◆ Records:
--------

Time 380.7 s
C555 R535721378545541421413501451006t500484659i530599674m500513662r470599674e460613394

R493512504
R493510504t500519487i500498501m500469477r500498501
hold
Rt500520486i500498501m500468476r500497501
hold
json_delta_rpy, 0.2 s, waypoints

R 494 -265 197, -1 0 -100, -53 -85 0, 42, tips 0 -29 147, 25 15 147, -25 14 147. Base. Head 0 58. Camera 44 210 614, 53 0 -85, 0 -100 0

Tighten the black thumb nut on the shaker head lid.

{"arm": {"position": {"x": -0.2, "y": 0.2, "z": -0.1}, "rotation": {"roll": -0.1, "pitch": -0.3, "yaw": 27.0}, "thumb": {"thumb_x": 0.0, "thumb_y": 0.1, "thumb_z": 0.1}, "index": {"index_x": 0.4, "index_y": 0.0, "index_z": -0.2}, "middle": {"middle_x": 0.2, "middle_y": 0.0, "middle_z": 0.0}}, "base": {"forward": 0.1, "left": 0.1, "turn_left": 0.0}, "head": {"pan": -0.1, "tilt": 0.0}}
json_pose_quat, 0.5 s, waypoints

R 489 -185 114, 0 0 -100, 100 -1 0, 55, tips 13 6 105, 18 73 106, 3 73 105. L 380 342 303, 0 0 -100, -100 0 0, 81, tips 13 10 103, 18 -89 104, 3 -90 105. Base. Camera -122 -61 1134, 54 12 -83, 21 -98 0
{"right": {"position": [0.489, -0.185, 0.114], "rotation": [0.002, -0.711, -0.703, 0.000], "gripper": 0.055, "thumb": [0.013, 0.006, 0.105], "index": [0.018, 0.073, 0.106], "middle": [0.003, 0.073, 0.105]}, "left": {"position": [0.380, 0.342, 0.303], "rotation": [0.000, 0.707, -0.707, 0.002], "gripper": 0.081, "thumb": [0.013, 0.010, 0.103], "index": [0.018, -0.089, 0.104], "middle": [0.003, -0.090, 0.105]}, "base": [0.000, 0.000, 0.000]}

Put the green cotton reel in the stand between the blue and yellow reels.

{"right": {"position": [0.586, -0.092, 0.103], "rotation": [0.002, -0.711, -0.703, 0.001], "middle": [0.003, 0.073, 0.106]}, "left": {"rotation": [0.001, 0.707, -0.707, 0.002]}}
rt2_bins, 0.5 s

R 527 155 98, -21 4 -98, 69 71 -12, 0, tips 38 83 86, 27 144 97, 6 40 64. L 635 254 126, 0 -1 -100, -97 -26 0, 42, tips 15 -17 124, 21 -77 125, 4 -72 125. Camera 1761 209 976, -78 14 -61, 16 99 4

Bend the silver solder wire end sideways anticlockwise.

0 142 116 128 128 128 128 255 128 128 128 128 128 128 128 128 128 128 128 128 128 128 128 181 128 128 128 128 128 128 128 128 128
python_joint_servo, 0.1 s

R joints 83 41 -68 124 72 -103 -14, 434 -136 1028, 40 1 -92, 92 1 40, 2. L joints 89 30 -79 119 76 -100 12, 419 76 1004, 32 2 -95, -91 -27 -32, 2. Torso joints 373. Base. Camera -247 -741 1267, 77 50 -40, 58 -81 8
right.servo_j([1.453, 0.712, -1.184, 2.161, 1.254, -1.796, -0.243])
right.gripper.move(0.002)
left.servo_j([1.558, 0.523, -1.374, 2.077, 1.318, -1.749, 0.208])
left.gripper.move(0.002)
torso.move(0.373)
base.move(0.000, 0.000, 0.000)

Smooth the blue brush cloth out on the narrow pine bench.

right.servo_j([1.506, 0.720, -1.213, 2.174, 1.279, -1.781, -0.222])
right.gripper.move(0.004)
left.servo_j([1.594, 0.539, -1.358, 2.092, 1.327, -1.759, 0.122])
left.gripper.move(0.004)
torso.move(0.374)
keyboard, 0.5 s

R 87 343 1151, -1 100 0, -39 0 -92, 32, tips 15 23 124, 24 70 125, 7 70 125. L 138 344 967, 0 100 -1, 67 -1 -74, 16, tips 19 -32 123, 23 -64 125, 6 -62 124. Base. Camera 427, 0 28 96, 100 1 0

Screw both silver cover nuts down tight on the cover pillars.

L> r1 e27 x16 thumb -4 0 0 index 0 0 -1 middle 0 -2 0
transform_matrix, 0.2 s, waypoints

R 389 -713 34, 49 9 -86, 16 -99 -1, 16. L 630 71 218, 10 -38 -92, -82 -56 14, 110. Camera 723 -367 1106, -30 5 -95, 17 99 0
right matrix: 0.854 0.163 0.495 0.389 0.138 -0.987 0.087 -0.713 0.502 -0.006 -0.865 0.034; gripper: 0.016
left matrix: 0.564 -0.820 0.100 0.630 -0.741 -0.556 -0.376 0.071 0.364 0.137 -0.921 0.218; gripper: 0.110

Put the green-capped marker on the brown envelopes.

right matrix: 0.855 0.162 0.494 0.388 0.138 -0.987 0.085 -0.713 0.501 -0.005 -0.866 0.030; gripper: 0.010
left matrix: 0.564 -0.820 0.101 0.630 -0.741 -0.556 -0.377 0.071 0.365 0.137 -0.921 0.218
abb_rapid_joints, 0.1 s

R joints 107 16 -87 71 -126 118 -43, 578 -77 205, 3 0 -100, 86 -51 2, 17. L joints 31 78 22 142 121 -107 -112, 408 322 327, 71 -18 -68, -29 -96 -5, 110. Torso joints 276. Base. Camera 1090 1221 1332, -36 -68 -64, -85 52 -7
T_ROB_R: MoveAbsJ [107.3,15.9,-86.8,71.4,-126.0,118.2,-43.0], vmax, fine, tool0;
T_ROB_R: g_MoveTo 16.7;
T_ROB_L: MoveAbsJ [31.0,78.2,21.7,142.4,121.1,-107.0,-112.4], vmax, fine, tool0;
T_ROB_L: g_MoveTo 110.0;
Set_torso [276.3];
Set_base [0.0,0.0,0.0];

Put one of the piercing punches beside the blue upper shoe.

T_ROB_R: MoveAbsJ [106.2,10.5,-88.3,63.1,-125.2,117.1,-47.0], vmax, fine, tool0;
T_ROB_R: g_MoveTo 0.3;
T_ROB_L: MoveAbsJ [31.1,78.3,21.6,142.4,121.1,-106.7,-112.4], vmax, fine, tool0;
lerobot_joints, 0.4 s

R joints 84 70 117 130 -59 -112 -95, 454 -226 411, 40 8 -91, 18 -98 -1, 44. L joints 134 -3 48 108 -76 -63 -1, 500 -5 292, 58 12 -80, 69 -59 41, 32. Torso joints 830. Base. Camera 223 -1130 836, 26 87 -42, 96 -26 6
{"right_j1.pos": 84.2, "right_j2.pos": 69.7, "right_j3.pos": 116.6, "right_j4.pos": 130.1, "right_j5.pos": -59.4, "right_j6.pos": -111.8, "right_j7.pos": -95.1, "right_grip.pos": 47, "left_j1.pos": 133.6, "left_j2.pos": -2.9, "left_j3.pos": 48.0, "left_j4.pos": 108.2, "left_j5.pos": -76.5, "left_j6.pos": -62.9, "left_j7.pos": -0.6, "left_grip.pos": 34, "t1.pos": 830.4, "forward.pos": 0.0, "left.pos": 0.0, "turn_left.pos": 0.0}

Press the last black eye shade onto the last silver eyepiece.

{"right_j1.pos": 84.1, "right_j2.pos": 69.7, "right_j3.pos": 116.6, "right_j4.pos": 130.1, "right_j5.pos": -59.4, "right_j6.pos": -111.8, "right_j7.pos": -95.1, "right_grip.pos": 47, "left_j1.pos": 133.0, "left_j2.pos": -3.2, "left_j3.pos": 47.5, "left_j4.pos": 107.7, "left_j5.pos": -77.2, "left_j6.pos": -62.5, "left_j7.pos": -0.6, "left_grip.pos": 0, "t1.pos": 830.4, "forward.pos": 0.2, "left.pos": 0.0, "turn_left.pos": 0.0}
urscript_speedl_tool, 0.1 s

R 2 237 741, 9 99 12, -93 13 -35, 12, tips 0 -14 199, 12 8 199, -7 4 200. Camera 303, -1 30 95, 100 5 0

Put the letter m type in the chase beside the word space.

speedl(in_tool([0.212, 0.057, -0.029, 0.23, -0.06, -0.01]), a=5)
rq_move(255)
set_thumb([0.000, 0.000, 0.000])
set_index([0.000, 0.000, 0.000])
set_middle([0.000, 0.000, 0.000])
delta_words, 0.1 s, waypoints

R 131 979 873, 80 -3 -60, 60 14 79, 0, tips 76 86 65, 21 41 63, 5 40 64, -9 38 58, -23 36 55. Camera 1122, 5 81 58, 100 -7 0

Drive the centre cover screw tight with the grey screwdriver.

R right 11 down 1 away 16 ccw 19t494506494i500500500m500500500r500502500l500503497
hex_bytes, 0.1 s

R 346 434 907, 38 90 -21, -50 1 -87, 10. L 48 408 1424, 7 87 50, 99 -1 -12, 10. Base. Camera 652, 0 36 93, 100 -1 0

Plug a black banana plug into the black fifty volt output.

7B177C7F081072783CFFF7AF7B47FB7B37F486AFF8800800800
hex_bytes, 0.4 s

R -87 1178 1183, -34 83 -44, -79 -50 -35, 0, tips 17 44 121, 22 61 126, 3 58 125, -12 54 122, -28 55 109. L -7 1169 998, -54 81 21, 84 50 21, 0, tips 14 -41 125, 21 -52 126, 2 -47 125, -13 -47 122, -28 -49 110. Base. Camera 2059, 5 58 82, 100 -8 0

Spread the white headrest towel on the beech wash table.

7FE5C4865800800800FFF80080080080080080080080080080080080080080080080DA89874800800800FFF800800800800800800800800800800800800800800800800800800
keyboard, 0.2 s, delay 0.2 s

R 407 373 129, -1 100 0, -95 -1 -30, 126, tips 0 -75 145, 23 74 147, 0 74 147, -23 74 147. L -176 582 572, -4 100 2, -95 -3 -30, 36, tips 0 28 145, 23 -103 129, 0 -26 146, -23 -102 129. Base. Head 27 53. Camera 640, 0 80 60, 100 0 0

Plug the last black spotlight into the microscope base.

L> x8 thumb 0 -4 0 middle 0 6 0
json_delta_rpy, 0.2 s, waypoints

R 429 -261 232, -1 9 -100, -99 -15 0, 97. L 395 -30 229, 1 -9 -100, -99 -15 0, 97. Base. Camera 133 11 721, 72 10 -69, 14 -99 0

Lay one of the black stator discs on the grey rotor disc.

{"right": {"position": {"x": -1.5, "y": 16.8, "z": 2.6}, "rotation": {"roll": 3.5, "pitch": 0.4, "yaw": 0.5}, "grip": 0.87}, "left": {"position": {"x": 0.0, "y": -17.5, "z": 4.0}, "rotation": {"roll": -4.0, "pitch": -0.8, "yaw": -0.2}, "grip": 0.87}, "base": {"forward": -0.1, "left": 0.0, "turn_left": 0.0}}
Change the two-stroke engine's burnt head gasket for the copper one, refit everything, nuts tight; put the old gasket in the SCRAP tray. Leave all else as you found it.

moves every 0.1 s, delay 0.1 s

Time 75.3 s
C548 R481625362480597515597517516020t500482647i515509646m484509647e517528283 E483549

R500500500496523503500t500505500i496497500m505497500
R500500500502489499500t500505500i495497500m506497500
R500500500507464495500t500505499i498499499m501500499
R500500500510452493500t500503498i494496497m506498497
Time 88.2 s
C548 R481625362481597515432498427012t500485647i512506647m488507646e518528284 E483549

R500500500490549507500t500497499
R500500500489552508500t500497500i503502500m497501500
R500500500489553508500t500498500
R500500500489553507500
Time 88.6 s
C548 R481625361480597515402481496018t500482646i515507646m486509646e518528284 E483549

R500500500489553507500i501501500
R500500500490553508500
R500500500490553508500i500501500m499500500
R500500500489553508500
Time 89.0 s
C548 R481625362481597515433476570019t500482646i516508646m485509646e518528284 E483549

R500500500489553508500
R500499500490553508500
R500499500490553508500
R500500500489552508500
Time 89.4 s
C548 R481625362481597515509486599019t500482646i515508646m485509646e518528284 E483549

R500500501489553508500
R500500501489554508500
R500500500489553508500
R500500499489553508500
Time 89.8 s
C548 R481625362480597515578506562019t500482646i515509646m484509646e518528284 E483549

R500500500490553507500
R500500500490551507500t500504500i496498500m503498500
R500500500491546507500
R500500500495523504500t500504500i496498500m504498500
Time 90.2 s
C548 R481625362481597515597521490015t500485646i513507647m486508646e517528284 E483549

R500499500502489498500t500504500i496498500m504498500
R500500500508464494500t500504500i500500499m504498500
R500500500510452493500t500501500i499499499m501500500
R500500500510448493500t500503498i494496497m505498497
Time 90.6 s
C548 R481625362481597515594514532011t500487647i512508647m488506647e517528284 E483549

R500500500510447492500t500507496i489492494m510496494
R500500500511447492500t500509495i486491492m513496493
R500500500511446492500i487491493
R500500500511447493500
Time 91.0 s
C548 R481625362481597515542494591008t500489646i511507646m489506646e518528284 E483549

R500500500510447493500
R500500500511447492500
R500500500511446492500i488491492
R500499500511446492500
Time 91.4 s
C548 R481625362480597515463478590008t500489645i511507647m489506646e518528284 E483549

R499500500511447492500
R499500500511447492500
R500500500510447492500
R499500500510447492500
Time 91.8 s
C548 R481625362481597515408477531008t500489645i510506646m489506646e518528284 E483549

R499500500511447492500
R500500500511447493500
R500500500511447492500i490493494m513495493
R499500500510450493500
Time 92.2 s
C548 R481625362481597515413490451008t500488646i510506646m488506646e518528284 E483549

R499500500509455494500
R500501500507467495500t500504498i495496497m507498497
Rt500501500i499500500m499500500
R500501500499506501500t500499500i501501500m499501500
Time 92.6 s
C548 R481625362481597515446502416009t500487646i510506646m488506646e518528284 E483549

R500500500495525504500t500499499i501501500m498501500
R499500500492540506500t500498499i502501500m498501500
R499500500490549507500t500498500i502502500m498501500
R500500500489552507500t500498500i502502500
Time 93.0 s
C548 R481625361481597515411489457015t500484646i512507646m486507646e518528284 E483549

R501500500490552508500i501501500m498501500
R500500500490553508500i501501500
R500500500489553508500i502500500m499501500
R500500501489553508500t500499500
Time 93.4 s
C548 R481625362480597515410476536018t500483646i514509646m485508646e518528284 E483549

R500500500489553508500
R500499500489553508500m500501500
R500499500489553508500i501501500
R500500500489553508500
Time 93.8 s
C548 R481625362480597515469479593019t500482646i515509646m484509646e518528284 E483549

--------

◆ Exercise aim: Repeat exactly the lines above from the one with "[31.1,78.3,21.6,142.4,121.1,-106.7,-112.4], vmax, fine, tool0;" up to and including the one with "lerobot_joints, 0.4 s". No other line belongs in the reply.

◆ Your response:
T_ROB_L: MoveAbsJ [31.1,78.3,21.6,142.4,121.1,-106.7,-112.4], vmax, fine, tool0;
lerobot_joints, 0.4 s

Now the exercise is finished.